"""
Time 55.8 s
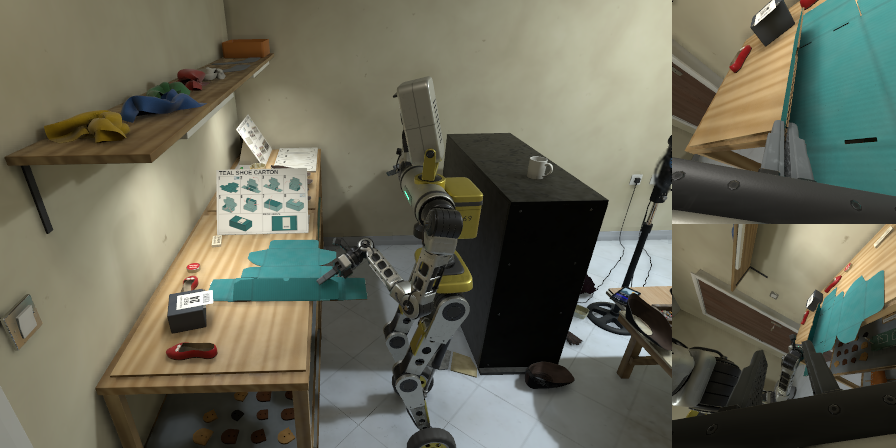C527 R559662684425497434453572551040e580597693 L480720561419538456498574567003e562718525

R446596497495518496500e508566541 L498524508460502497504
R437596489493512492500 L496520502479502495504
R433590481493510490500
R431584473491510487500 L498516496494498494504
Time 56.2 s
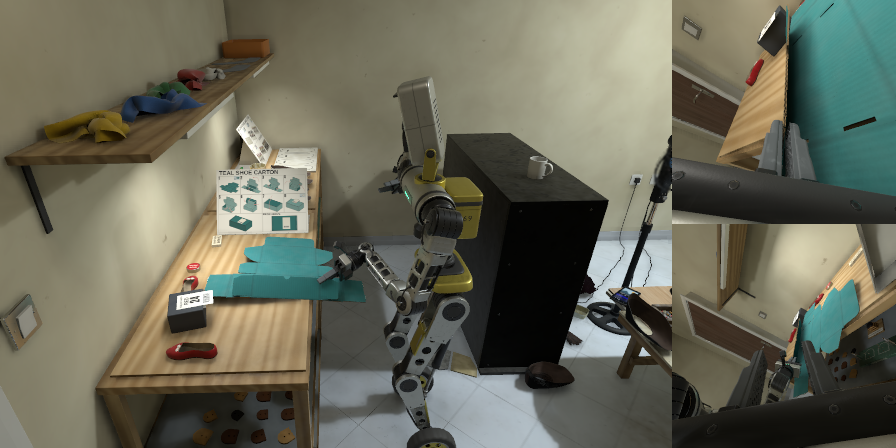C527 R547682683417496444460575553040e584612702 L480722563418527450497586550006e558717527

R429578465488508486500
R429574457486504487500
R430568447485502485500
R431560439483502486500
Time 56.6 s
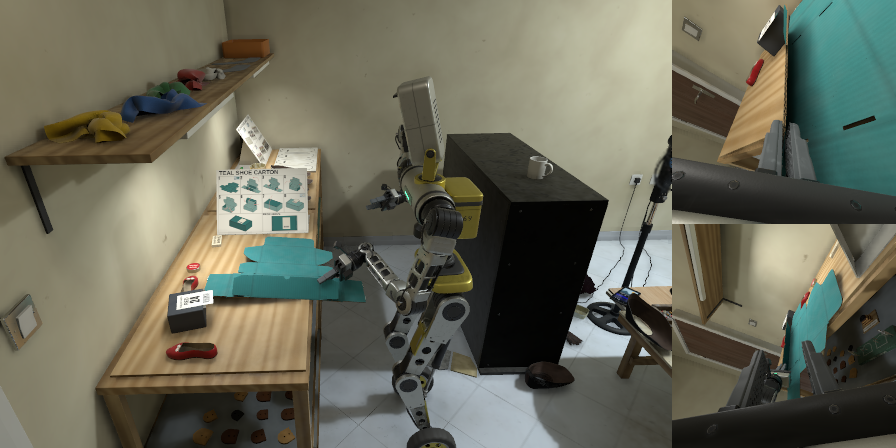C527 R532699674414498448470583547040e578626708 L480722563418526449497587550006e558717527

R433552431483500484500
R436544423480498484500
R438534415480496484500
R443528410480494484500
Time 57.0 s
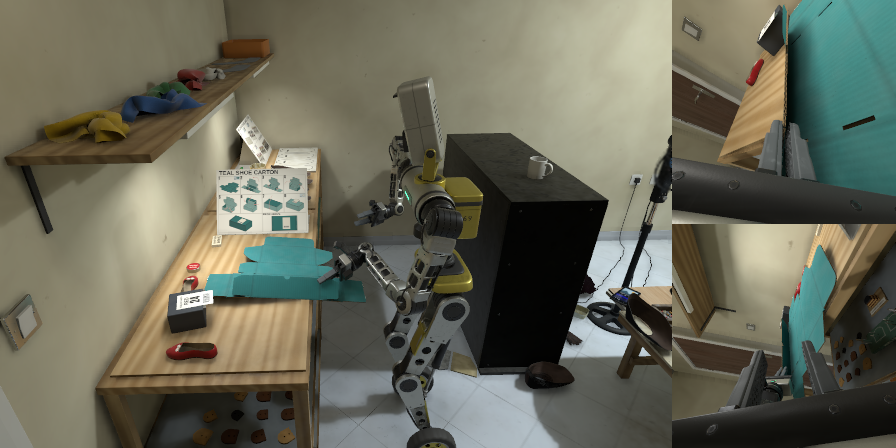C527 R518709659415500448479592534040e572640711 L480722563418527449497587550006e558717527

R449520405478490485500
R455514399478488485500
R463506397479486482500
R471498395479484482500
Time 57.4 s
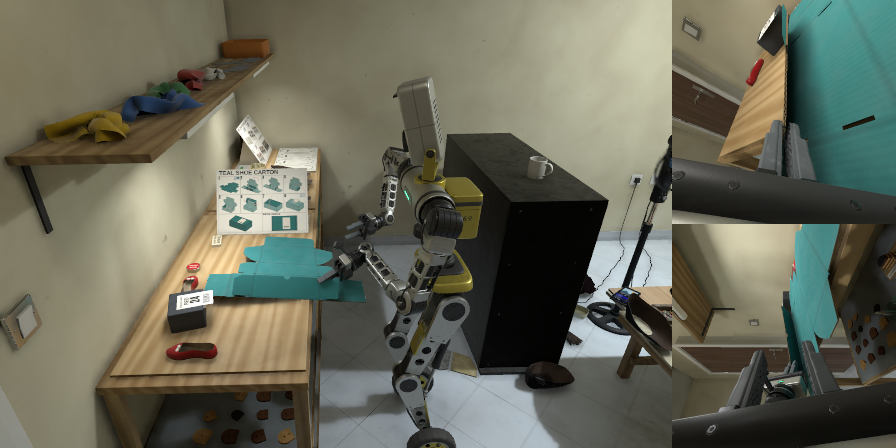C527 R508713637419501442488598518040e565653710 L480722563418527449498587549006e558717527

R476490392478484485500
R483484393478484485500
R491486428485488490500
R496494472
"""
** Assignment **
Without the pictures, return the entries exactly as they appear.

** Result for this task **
Time 55.8 s
C527 R559662684425497434453572551040e580597693 L480720561419538456498574567003e562718525

R446596497495518496500e508566541 L498524508460502497504
R437596489493512492500 L496520502479502495504
R433590481493510490500
R431584473491510487500 L498516496494498494504
Time 56.2 s
C527 R547682683417496444460575553040e584612702 L480722563418527450497586550006e558717527

R429578465488508486500
R429574457486504487500
R430568447485502485500
R431560439483502486500
Time 56.6 s
C527 R532699674414498448470583547040e578626708 L480722563418526449497587550006e558717527

R433552431483500484500
R436544423480498484500
R438534415480496484500
R443528410480494484500
Time 57.0 s
C527 R518709659415500448479592534040e572640711 L480722563418527449497587550006e558717527

R449520405478490485500
R455514399478488485500
R463506397479486482500
R471498395479484482500
Time 57.4 s
C527 R508713637419501442488598518040e565653710 L480722563418527449498587549006e558717527

R476490392478484485500
R483484393478484485500
R491486428485488490500
R496494472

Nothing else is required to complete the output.